With French pupils unable to sit final exams on time due to train strikes, Telefonica’s proposed purchase of E-Plus being cited as harmful to consumers and energy prices taking an increasing chunk out of families’ incomes, it's clear that Europe’s network industries have a profound impact on the daily lives of our 503 million citizens.
Yet, as these cases illustrate, despite being a leading world economy, the possibility for all consumers and users across the European Union to have access to quality services at affordable prices is still not yet the general rule today.
Part of the problem is how the network industries are regulated. The good news is that the incoming European commission has an ideal opportunity to be part of the solution: to take a step back and apply critical thinking to past regulatory decisions, and creative - but pragmatic - thinking to future regulation.
Liberalisation has been the blueprint for the future of the network services sector for the past 20 years. It has been pursued on the promise that competition would automatically bring about better and cheaper services.
"The incoming European commission has an ideal opportunity to be part of the solution: to take a step back and apply critical thinking to past regulatory decisions, and creative - but pragmatic - thinking to future regulation"
In many cases such as telecoms, the promise has been delivered. But in others, – such as transport and energy – too many European consumers still face a lack of choice and/or high prices.
The new commission would therefore be well advised to investigate, in the light of actual results, what liberalisation and the internal market concretely means for network industries and be prepared to rebalance their respective objectives.
The infrastructure that allows water, transport, energy and communications services to be delivered is - in some countries and some sectors – in urgent need of upgrading.
Last month, the International Energy Agency said Europe’s electricity infrastructure alone needs a $2.2 trillion investment by 2035 just to be kept operational.
How the EU regulates this sector will have a big influence in attracting investment. This should be at the top of the commission’s mind for every regulatory decision made about network services.
Time and resources can be saved by the commission if instead of just coming up with new rules it focuses on properly implementing and enforcing the rules already in place. For example: the 1998 telecom regulation package has, sixteen years later, still not been fully implemented.
A more operational – but still crucial – change is to review how and by whom network services rules are made. The growing convergence between network industry sectors needs more systematic cooperation between different parts of the commission - and even reorganisation of the relevant DGs.
Smart Grids, for example, requires both digital and energy policy decisions. This is not just an administrative issue but, more fundamentally, it influences the capability for the commission to propose and communicate policies that, from the beginning of their inception, are integrated, consistent, and understandable.
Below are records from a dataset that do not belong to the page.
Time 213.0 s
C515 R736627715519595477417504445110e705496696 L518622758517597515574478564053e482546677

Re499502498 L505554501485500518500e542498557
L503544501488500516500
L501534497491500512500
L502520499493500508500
"A more operational – but still crucial – change is to review how and by whom network services rules are made. The growing convergence between network industry sectors needs more systematic cooperation between different parts of the commission - and even reorganisation of the relevant DGs"
There are many more opportunities to be seized upon that will improve the services that network industries deliver to citizens. And if there is any hesitation, I would urge the commission to remember that, in a period where disillusionment with the EU is strongly expressed at the polls, it is the tangible benefits of the Union that will help turn around that sentiment.
Is there anything more real than having an affordable and adequate water, electricity, rail transport and broadband supply?